「いったい何歳から子どもにはスマホやタブレットを持たせてもよいのか。動画やゲームに依存してしまったり、成長面で問題が出る心配はないのか」。せがまれればためらいながら使わせてはいるものの、漠然と不安と抵抗を感じている親は多い。世界中の子どもの親が直面するこの問題に、科学的にはっきりとした指針はないものなのか。世界的サイバー心理学者として知られるメアリー・エイケン博士が、デジタル・テクノロジーが人間にどのような影響を与えるか、とりわけ子どもの成長への影響を発達段階ごとに見ながら、子育ての中での影響を科学的にまとめた話題の新刊『サイバー・エフェクト 子どもがネットに壊される――いまの科学が証明した子育てへの影響の真実』から、一部抜粋して紹介する。

12歳の殺人行為は
どうしておこったか?

 ホラーストーリーに特化したウェブサイト「クリーピーパスタ・ウィキ」のファンになったとき、米ウィスコンシン州ウォキショーのモルガン・ガイザーとアニサ・ワイヤーはまだ10歳だった。

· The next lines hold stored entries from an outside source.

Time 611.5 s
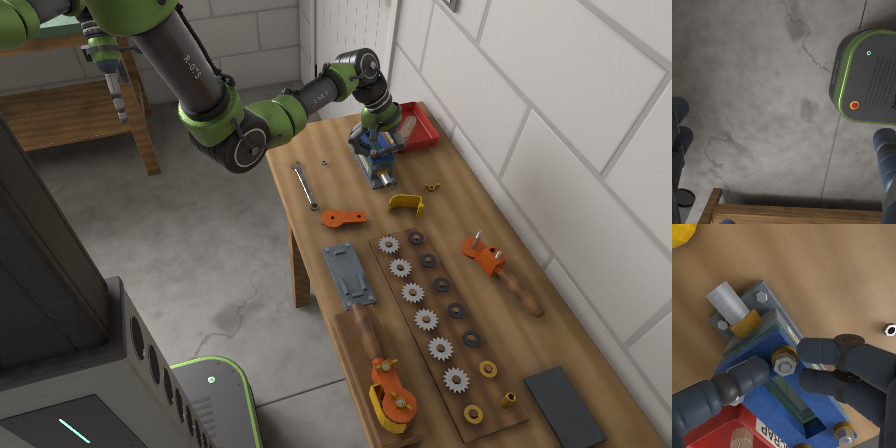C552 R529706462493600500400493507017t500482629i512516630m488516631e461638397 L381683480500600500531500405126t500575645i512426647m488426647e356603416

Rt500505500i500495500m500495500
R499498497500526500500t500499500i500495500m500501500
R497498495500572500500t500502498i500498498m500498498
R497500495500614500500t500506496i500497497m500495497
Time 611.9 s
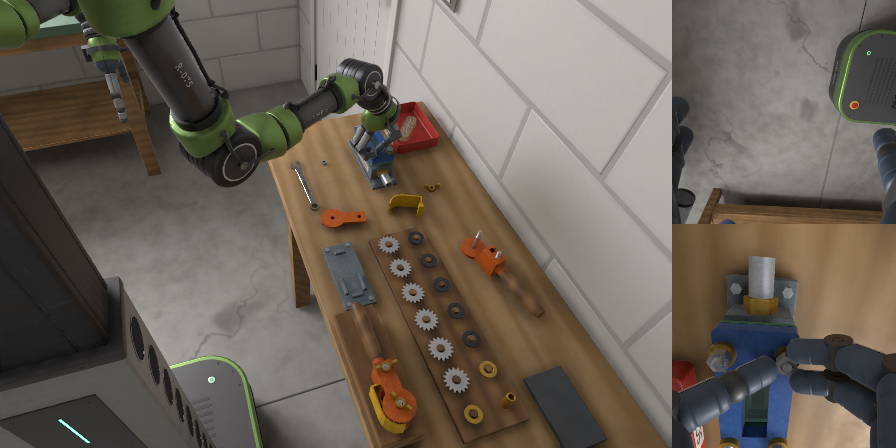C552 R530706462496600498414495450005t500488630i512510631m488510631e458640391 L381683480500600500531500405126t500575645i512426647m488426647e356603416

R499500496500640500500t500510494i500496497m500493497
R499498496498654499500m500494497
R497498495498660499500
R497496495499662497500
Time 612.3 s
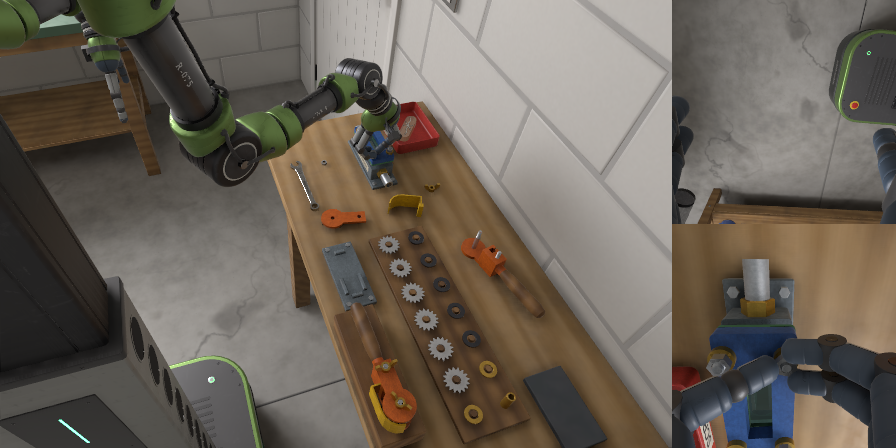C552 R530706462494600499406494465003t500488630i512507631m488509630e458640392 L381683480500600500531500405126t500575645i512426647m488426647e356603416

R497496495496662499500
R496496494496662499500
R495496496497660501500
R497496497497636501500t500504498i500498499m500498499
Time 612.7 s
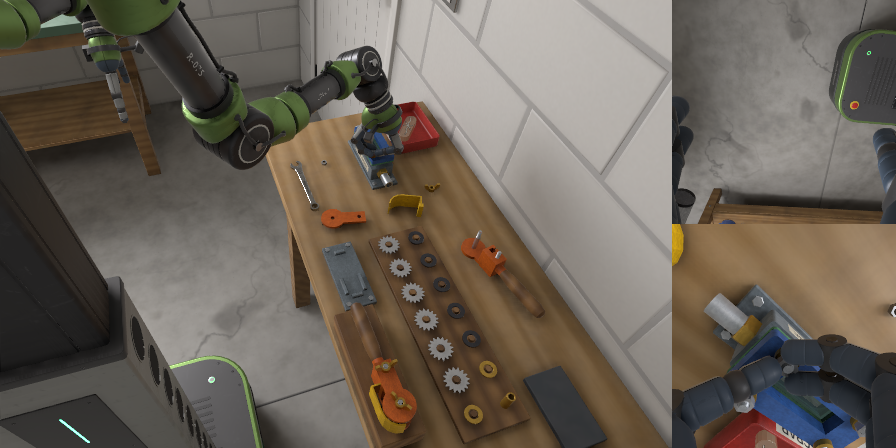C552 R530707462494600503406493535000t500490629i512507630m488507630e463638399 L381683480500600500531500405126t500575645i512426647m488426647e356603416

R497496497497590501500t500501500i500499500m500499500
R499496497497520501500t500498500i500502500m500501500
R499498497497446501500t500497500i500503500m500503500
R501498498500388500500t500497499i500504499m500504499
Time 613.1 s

 子どもたちはみな、超常現象や幽霊、ホラー映画の話に興味があり、友人を怖がらせるのも大好きだ。「クリーピー・パスタ(creepy pasta)」とは、子どもたちがお泊まり会やキャンプファイヤーで披露し合うような、怖いショートストーリーを指す言葉である。

 しかし、インターネットが持つ「人々に没入感を与える」という特徴によって、サイバー・キャンプファイヤーは、現実のキャンプファイヤーよりも子どもたちを怖がらせるものになる。

 クリーピーパスタ・ウィキでは、集まってくる子どもたちに、自分自身のクリーピー・パスタを書くように求める。そうしたショートストーリーの投稿と、それにコメントが寄せられることから生まれるインタラクティブ性(クリーピーパスタ・ウィキのコミュニティの活力、そして没入感をもたらす源であるとも言える)は、参加者の創造力をさらに刺激する。

 念のために言っておくと、同サイト上には、掲載されているコンテンツの大部分は13歳以上向けであるとの警告が掲げられている。しかし、13歳以上向けであると言われたものに興味が湧かない10歳の女の子など、いるだろうか?

 ガイザーとワイヤーは、クリーピーパスタ・ウィキ上で「スレンダーマン」と呼ばれる化け物と、それに関する伝説に夢中になっていた。そこにはスレンダーマンの恐ろしい「写真」や絵が投稿されており、さまざまな「目撃」情報も寄せられている。背が高く、痩せた男の姿をしたスレンダーマンは、死神のように黒いローブをまとっており、何の疑いも持っていない子どもと一緒に森に潜んでいる姿が「撮影」されることが多い。

 スレンダーマンは子どもを捕まえると、彼らを木に串刺しにして臓器を取り出し、狂気へと追いやると言われている。

 ところが実際には、この怪物はエリック・ナドセンという米フロリダ州に住む若い父親が創造したものだ。彼は2009年にオンラインフォーラム「サムシング・オウフル(何か恐ろしいもの)」で開催された、画像加工ソフトのフォトショップの腕を競うコンテストに参加し、「最高の超常現象画像」に贈られる賞を獲得しようと考えた。そして子どもの後を付け狙う、黒い服を着た、背が高く顔のない男の白黒画像を創り出したのである。

 エリックはこの男に、スレンダーマンという名を与えた。するとたちまち、このキャラクターを使った二次創作が現れ、ホラー界のヒーローの座へと上り詰めた。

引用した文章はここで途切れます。